Chiropractor vs Osteopath – How to choose the right practitioner for you?

Chiropractor vs Osteopath – How to choose the right practitioner for you?

Many people have heard about chiropractors and osteopaths and they can be confused about the benefit of one to the other.

It can be difficult to choose which one is better or if there is actually a difference between the two professions. We wrote a blog called Osteopathy vs Physiotherapy (Article here), and we highlighted the difference between both professions. However chiropractors and osteopaths can be really similar in many ways.

Historically each profession have different philosophies which bring different ways of practicing in their own clinical settings.

Before talking about the difference, let’s talk about the similarities:

Chiropractors and Osteopaths are both Allied Health Professionals registered through APHRA, the Australian Health Practitioners Agency.

Both practitioners have to have a university degree to be able to practice in Australia.

And both practitioners use spinal manipulations as a technique to support your health.

What is the difference between a Chiropractor and an Osteopath?

While Chiropractors focus their attention on disorders of the musculoskeletal system (spine) (More info here), Osteopaths focus their practise on the neuromusculoskeletal system (bones, spine, joints, muscles, ligaments, nerves and tendons) and use a holistic approach to health (More info here)

It could be thought that Osteopathy offers more advantages compared with the chiropractic approach. But it is not true. Many chiropractors provide exercise program, pain management plan and do more than spinal manipulations for their patient. As science has evolved, more and more research has shown that practitioners, regardless of their professions, should adopt a biopsychosocial approach to health for patients who are suffering from pain.

This approach means that now we understand that our biology cannot be separated from our emotions and our social environments. And it is now encouraged that practitioners adopt this model of care.


Are Chiropractors better than Osteopaths – or vice-versa?

As I’ve mentioned previously in the article Physiotherapist vs Osteopath, who is better?

And it is the same answer regarding Chiropractors and Osteopaths; No one is better. You cannot judge an entire profession on individual basis.

Everyone is different and everyone will connect with different practitioners.

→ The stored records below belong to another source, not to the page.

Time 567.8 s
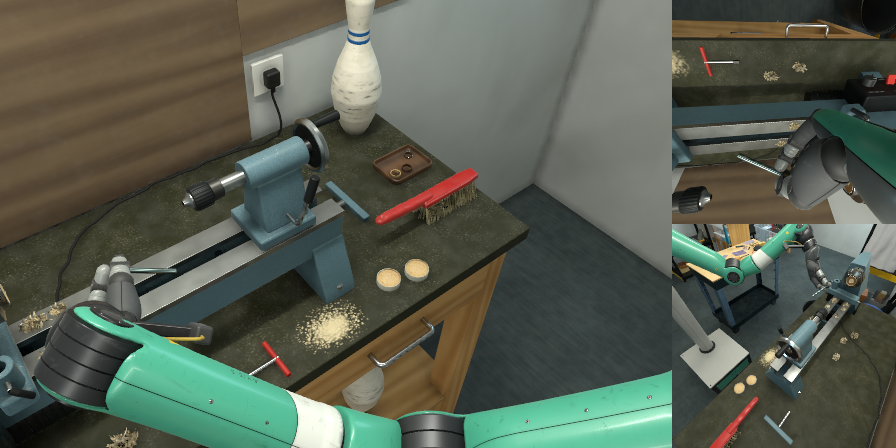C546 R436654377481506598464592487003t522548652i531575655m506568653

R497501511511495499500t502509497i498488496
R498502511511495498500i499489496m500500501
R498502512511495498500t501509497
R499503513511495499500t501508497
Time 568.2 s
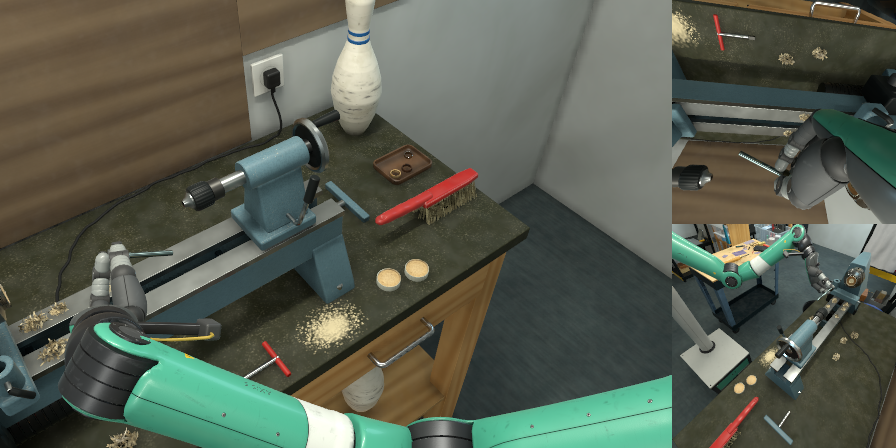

There are many different chiropractors, in terms of practice and approach, and this is the same with osteopaths. Some will focus their attention on paediatrics, women’s health, sports injuries, elderly conditions, pain management, and so forth.

So every individual will have a different type of specialised training or philosophy. Both professions are qualified to assist with injury rehabilitation, however for chronic illness and disease, typically a patient needs a pain management plan and evidence-based approach for their conditions. Which often includes some exercises, education about pain, lifestyle changes, and more.

Are you wondering what the best option is for your problem? Don’t focus on the profession but ask instead:

  • Who takes the time to listen to my problem?
  • Who helps me to find strategies that fit my lifestyle and my needs?
  • Who offers sustainable solutions that help you to get out of the cycle of pain?
  • Who is motivating you to be the best version of yourself and helping you overcome the challenges ahead?

As an Osteopath myself, I’m not against any profession at all. I think of other Chiropractors and Physiotherapists as colleagues who do (like myself) their best to help people with pain. Because we know that pain is complex and it is not an easy task to tackle for many healthcare professionals.

There are some fantastic Chiropractor researchers such as Dr Greg Lehman and Dr Peter Stillwess, incredible physiotherapist such as Dr Dave Moen and Dr David Butler and awesome Osteopaths such as Dr Oliver Thomson or Dr Alison Sim. I’m inspired by much of their work.

That’s why it is important for you to be confident with your choice. To choose someone (not a profession) who is helping you achieve change for the long term, and not just focus on the symptoms.